On Wednesday 22 February 2012 06:59 PM, Thomas Morton wrote:
On 22 February 2012 13:11, Achal Prabhala<aprabh...@gmail.com>  wrote:


On Wednesday 22 February 2012 03:45 PM, Thomas Morton wrote:

Jokes aside :) the problem here is exemplary of what Wikipedia *doesn't*
do well, which is to find ways to assess the legitimacy of
not-yet-legitimised knowledge

I'm not seeing a good argument that we *should* assess the legitimacy.
This
seems to be being cast in the light of "verifiability not truth" (a really
silly maxim) but, in reality, it goes more back to our idea of "we use
reliable sources because they are *peer reviewed*".

Well actually, we use newspaper sources very frequently, as well as
non-scholarly (and therefore non-peer-reviewed) books, so in fact, we rely
on *printing* (or to put it more kindly, publishing) as a signal for
peer-review, not peer-review itself. In my opinion, this is a poor signal.

Well realistically, yes, we consider something that has been reputably
published to have a basic level of reliability. But that is not the end of
the test.

This idea of "published" can (and is) relaxed though. Indeed it is my
perception that in many topic areas we rely far too heavily on online
sources - there can be a distinct prejudice against offline source material.
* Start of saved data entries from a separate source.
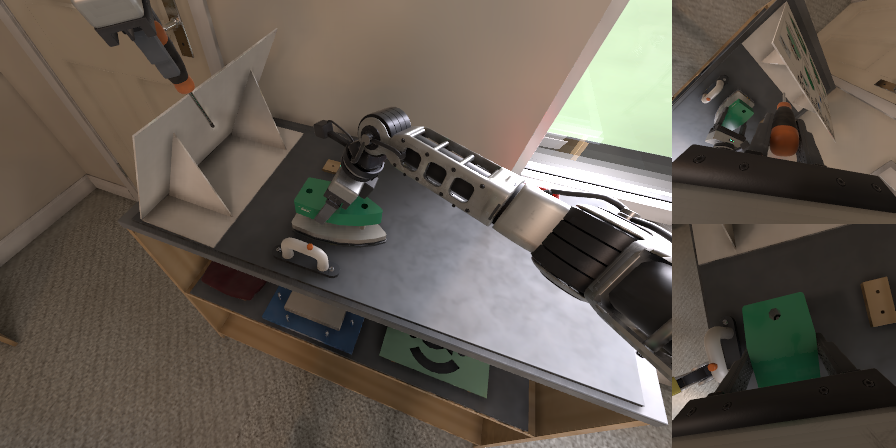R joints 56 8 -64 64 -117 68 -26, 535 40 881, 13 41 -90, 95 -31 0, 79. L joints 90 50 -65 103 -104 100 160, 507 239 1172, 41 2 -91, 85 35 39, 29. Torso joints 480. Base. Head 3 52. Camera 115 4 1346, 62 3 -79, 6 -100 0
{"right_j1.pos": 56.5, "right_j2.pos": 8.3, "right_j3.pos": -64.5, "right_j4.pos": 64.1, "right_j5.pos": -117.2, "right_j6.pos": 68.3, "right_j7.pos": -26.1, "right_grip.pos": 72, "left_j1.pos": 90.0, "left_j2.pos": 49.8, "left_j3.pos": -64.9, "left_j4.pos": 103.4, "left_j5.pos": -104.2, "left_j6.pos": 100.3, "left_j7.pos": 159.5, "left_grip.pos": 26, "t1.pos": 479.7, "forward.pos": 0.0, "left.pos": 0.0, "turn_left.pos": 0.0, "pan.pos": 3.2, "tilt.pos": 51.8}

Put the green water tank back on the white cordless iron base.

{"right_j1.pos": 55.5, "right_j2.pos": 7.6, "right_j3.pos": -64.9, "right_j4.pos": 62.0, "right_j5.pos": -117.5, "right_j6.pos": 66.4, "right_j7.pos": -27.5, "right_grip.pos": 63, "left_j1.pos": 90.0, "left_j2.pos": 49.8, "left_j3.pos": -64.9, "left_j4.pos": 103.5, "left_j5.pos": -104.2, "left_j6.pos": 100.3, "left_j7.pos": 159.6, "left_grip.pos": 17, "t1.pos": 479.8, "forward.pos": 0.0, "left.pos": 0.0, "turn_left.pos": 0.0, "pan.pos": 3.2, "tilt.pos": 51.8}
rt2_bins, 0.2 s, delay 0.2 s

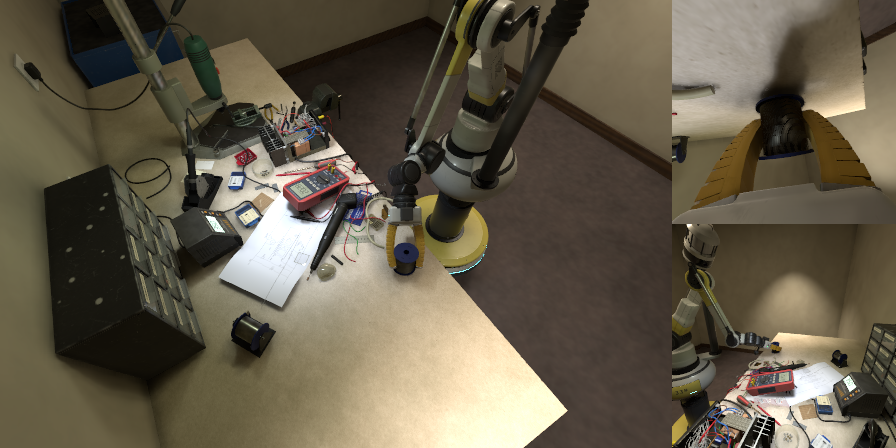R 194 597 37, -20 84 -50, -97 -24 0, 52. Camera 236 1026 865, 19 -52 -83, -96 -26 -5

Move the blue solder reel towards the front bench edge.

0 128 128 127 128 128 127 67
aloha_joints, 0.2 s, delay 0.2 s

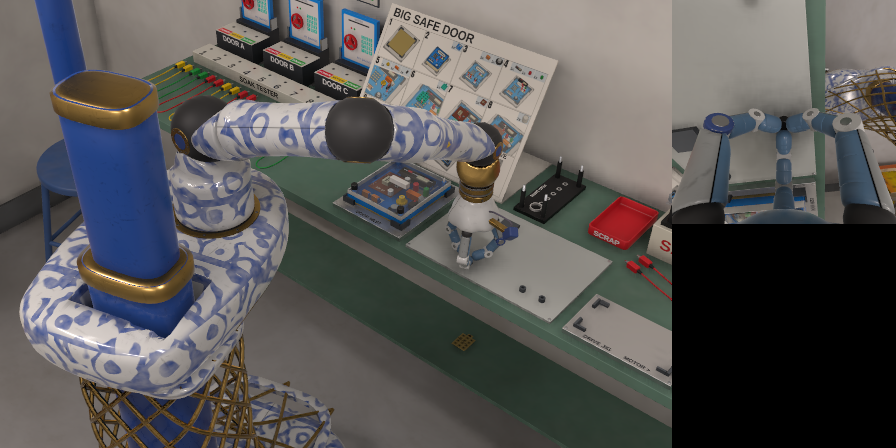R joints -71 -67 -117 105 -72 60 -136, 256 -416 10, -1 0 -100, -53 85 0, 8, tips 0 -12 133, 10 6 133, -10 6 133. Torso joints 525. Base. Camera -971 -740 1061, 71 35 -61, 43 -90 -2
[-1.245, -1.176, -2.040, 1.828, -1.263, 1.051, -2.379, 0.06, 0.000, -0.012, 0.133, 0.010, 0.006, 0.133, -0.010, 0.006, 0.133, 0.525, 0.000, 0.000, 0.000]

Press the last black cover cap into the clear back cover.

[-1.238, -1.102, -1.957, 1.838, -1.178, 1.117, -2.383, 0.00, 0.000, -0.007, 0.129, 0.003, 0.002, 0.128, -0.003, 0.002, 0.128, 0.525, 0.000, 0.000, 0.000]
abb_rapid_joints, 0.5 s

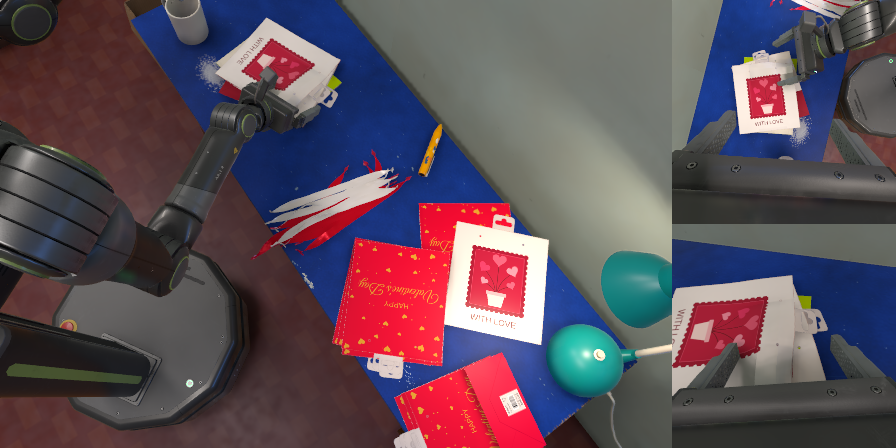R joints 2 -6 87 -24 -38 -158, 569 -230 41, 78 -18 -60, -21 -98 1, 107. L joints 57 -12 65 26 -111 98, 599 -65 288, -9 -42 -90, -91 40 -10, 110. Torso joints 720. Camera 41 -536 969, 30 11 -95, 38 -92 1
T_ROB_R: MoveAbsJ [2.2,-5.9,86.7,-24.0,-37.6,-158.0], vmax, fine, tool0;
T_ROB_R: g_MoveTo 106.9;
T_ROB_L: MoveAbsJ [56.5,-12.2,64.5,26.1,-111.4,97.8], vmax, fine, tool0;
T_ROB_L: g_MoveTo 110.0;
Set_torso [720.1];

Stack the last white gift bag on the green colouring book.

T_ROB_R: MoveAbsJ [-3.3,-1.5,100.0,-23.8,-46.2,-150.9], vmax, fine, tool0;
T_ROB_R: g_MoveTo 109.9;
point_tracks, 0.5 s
However I am interested in whether you have a specific idea of what you
would change? Can you express a reason for why using the published test is
a poor signal?

Tom


I think it's a poor signal when it's the only signal, when it wholly occupies the phrase 'legitimate knowledge'. In a cross-cultural context, and especially on English Wikipedia, it's notoriously fraught - it's very difficult for someone with no experience of a place to distinguish between 'printed' and 'respectably published' - or even more simply, between a lunatic fringe newsletter and a mainstream newspaper. I thought what Tom Morris had to say here was very useful: http://en.wikipedia.org/wiki/User:Tom_Morris/The_Reliability_Delusion - that we could well deepen our own understanding of currently unimpeachable sources - like the Guardian or the Observer.

So the helpful starting point here is that printed, published work is fallible and variably reliable too.

In real life, each of us has figured out ways to filter the legitimate from the illegitimate in terms of received knowledge, whether in newspapers, conversations, or on twitter. But on Wikipedia, we've only figured out a way to sort the published, and maybe a little but more. Published knowledge though, is a fraction of what there is to know as a whole. That sounds terribly high-minded but it's not really, and some more on this is available here: http://meta.wikimedia.org/wiki/Research:Oral_Citations

My point is not that we should discard what we have in terms of policies. My point is that we may benefit from acknowledging what the policies lead us *not to do well*. And that would be to find a system to sort out the unreliable and fake from the reliable and legitimate when it comes to oral citations, or social media citations or primary sources - in exactly the same way as we've figured out a system to sort the unreliable from the reliable in another fallible knowledge system - printed publishing. And if we think that these things we don't do well are important and that we can figure a way to bring them in, then we should find that way. (Which is to say - to add to what we've got, not to forego the current system).

An aside: there are millions of oral testimonies hosted at thousands of extremely reputable organisations - on Native American life at the Smithsonian, or Holocaust history at Yale - which currently have no place on Wikipedia, because they're primary sources. Often but not always, these primary sources relate to power relations - and so you are far more likely to find the lives of women, Native Americans, Holocaust survivors or Jazz musicians in oral testimony than in the printed word. Sometimes, foregoing these primary sources may be the right decision, but other times this will not be so - and by disallowing primary sources in entirety, or not figuring out a system to use them sensibly, I think we're throwing the baby out with the bathwater.